В этот момент мне даже не пришло в голову, какой удивительный случай свел меня с этим человеком. Не купи я этот старинный альбом, не присядь я на скамью разглядывать его, не проходи мимо этот человек, я никогда, возможно, не увидел бы портрета…

— Так вот какая была она, — пробормотал я, — Наталья Потоцкая. И что же за гербы на рамке?

— Справа — Потоцкий, — отвечал Григорий Александрович. — Слева, я думаю, польского магната Сангушко, за которого в тысяча восемьсот двадцать девятом году Наталья Потоцкая вышла замуж. Умерла она год спустя…

— В те годы Михаил Лунин был уже в Сибири и ничего не знал обо всем этом…

— Может быть, узнал, но гораздо позднее, — сказал Григорий Александрович. — Дело в том, что после смерти жены Сангушко участвовал в Польском восстании тысяча восемьсот тридцатого — тысяча восемьсот тридцать первого года. Был арестован и пошел в кандалах в Сибирь, в те самые места, где томился Лунин…

— Откуда вы все это знаете? — спросил я.

— Я дальний потомок Потоцких, — отвечал Григорий Александрович.

Мы помолчали. Я снова взял в руки портрет Натальи Потоцкой и долго всматривался в лицо удивительной прелести.

— Простите, — сказал я, — пока вы не передали портрет музею, не могли бы вы позволить мне сделать с него фотографию?

— Пожалуй, — сказал Григорий Александрович. — Я вижу, что вы серьезно всем этим интересуетесь. Я мог бы вам показать и письма, и бумаги из архива Потоцких. Они у меня в гостинице. Где и как вы могли бы сделать фотокопию?

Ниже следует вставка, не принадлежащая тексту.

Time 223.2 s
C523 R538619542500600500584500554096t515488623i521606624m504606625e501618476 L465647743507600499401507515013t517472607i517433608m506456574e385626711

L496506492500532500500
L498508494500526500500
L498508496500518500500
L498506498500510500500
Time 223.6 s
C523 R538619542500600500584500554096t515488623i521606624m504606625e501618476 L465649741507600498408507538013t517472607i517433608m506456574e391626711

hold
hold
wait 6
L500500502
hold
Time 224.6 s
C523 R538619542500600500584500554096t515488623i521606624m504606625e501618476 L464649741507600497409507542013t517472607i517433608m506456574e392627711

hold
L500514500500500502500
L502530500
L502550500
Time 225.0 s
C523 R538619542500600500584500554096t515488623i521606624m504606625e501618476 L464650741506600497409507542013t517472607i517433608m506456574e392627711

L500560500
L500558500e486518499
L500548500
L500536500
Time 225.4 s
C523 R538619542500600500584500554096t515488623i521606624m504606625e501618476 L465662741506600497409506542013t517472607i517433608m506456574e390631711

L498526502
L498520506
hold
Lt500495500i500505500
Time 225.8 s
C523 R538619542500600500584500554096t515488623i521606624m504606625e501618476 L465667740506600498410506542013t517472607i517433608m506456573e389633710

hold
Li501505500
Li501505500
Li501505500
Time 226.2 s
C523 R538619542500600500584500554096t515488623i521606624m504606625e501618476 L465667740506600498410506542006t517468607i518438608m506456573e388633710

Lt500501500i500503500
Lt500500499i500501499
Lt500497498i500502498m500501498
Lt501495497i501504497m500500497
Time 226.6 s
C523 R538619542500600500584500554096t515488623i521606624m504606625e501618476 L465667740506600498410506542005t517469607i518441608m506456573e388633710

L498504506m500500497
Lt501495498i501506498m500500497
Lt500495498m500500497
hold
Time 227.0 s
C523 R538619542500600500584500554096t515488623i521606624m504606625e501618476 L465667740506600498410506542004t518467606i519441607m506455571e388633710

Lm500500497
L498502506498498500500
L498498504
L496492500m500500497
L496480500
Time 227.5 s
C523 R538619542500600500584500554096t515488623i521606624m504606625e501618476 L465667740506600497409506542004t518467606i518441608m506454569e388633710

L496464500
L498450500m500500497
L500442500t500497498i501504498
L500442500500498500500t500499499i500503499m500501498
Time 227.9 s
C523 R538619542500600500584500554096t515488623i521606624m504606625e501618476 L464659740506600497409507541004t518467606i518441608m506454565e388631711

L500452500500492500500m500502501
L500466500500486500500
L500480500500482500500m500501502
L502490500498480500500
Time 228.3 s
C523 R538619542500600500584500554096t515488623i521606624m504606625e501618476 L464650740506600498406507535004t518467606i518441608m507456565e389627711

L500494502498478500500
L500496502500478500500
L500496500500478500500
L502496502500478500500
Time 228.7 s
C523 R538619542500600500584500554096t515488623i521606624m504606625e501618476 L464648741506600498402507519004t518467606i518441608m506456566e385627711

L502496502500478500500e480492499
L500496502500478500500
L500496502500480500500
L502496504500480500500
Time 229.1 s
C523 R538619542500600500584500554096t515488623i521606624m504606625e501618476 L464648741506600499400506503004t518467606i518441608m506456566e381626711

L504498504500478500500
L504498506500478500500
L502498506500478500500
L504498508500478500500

— Если удобно, — сказал я, — то можно у меня дома. У меня есть фотоаппарат. Иногда я переснимаю необходимые мне для работы документы, рисунки, страницы старинных книг.

— Где вы живете? — спросил Григорий Александрович.

— Не так далеко отсюда… На бывшей Пантелеймоновской улице, ныне улице Пестеля.

— А, знаю… Там, где храм в память Гангутской победы двадцать седьмого июля тысяча семьсот четырнадцатого года…

— Сразу можно узнать настоящего старого петербуржца, — сказал я.

Мы условились о времени, когда Григорий Александрович навестит меня, и расстались.

На следующий день в условленный час я поджидал Григория Александровича на улице, возле дома. Время шло. Более двух часов простоял я у ворот, всматриваясь в лица проходящих мужчин… Что могло случиться? Ведь я не знал даже названия гостиницы, где остановился Григорий Александрович… А может, он передумал и решил отказать мне в моей просьбе? Все могло быть.

Весь день я был в подавленном состоянии. Неужели я больше никогда не увижу портрет?

Прошел и второй день. Наступил третий. Встал я как обычно рано. Позвонил на работу, предупредив, что приду с запозданием или вовсе не явлюсь по неотложным обстоятельствам. В девять утра вышел на улицу. Снова внимательно вглядывался в лица прохожих. Поднялся к себе на седьмой этаж, позавтракал. Узнал у соседей, не спрашивали ли меня? Вновь спустился на улицу. Простоял там до двух часов дня. Решил больше не выходить.